Create a unique participant ID by combining UKB data field IDs
Source:R/link_ukb.R
create_unique_id.Rd
Creates a unique participant ID by concatenating values from a selection of UKB data fields. An error is raised if the final ID column contains non-unique values. Manual validation of any subsequent linkage is strongly advised.
Usage
create_unique_id(
ukb_main,
ukb_data_dict = ukbwranglr::get_ukb_data_dict(),
field_ids = c("31", "52", "34", "21000", "53", "96", "50"),
instances = "0",
id_col = "..unique_id",
remove = TRUE,
.ignore_duplicate_ids = FALSE
)
Arguments
- ukb_main
A data frame - a UKB main dataset.
- ukb_data_dict
The UK Biobank data dictionary (available data online).
- field_ids
A character vector of fields IDs that will be used to create the new unique ID column. These should match the values under column 'Field' in the UK Biobank data dictionary.
- instances
A character vector of instances to include when generating the new unique ID column. Should contain one or more of the following digits: '0', '1', '2', '3'. Note that more recent datasets may include instances that are not present in older datasets. By default only the first instance is used.
- id_col
Name of the the new column to be created.
- remove
If
TRUE
, remove input columns from output data frame.- .ignore_duplicate_ids
If
TRUE
, allow duplicate ID values and raise a warning if any are found.
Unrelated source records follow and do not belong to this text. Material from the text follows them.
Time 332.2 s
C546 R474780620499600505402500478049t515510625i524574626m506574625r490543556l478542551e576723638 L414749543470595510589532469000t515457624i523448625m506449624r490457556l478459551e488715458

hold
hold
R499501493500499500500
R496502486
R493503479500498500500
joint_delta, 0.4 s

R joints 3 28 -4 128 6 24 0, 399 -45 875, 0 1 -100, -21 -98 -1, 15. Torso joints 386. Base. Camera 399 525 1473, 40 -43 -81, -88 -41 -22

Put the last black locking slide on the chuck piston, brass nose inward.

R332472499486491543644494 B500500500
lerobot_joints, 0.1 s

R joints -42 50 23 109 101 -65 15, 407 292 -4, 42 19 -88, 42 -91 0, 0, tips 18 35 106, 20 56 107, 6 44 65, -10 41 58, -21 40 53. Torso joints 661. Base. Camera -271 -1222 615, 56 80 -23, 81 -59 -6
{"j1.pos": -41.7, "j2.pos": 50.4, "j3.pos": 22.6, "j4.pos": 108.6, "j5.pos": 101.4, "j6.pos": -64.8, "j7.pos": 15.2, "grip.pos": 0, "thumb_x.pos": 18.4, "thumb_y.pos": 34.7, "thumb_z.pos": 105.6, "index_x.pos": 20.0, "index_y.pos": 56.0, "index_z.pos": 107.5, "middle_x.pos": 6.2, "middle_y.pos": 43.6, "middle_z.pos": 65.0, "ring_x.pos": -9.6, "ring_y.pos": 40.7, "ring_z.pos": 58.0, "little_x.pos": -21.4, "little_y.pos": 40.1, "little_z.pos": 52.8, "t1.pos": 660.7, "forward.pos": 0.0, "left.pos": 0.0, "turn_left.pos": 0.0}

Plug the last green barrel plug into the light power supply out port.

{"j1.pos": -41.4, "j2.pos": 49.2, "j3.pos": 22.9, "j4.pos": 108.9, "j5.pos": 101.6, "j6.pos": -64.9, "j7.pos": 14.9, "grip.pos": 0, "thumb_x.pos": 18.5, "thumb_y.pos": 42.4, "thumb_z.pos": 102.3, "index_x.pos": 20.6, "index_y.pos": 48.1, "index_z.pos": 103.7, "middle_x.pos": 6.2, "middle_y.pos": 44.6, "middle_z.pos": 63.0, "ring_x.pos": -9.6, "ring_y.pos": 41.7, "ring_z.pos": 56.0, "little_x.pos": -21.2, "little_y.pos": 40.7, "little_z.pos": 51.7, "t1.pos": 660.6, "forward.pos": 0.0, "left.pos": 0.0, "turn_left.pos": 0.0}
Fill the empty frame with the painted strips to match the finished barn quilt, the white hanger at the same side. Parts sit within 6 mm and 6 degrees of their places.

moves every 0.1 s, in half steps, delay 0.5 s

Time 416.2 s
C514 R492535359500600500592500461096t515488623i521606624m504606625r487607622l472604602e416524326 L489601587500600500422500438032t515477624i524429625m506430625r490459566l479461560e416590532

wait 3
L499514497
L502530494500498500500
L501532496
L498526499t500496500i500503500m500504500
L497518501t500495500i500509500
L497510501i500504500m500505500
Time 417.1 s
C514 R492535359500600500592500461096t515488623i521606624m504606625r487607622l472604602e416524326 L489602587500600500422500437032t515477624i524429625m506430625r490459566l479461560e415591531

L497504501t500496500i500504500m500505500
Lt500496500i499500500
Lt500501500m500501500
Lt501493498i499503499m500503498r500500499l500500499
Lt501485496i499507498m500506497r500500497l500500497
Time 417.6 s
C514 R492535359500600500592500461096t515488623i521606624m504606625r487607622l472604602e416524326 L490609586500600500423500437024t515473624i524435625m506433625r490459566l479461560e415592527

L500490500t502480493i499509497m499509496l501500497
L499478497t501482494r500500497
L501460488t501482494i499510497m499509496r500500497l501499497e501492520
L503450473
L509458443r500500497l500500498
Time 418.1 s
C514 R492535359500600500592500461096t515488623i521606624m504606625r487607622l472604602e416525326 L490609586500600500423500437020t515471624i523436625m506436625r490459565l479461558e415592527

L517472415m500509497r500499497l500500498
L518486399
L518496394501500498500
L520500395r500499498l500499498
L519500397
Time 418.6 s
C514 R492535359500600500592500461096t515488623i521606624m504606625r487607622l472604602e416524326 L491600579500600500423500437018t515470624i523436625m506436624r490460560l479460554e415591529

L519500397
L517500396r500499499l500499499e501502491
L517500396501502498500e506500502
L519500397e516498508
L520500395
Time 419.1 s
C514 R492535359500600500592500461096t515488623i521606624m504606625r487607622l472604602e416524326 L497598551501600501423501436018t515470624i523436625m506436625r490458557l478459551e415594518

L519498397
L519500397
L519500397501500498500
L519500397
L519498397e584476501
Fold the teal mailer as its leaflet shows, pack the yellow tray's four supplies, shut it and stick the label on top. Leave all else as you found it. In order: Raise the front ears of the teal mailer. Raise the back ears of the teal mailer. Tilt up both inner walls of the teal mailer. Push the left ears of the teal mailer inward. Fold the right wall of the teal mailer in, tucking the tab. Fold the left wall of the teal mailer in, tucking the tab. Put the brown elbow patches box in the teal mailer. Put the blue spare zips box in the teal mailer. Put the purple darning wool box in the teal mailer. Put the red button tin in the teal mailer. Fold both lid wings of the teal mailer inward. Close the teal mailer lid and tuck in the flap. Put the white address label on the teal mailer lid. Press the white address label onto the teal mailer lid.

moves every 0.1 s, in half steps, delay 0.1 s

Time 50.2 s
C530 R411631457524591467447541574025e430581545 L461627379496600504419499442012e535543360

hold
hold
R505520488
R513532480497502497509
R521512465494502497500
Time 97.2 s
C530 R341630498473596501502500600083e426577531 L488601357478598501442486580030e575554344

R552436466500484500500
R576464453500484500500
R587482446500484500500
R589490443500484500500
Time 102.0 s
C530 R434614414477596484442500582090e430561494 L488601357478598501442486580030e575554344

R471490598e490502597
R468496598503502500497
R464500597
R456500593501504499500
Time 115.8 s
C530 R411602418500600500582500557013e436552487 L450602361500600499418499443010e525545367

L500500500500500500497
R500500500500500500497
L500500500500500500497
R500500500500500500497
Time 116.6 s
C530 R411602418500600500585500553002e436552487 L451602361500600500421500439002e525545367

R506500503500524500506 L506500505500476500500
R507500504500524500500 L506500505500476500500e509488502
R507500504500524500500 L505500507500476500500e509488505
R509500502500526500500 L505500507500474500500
May be helpful for debugging. By default this isFALSE
.
Details
By default, the following field IDs are used: 31 (Sex), 52 (Month of birth), 34 (Year of birth), 21000 (Ethnic background), 53 (Date of attending assessment centre), 96 (Time since interview start at which blood pressure screen(s) shown), and 50 (Standing height). Any columns of type factor will be converted to type integer.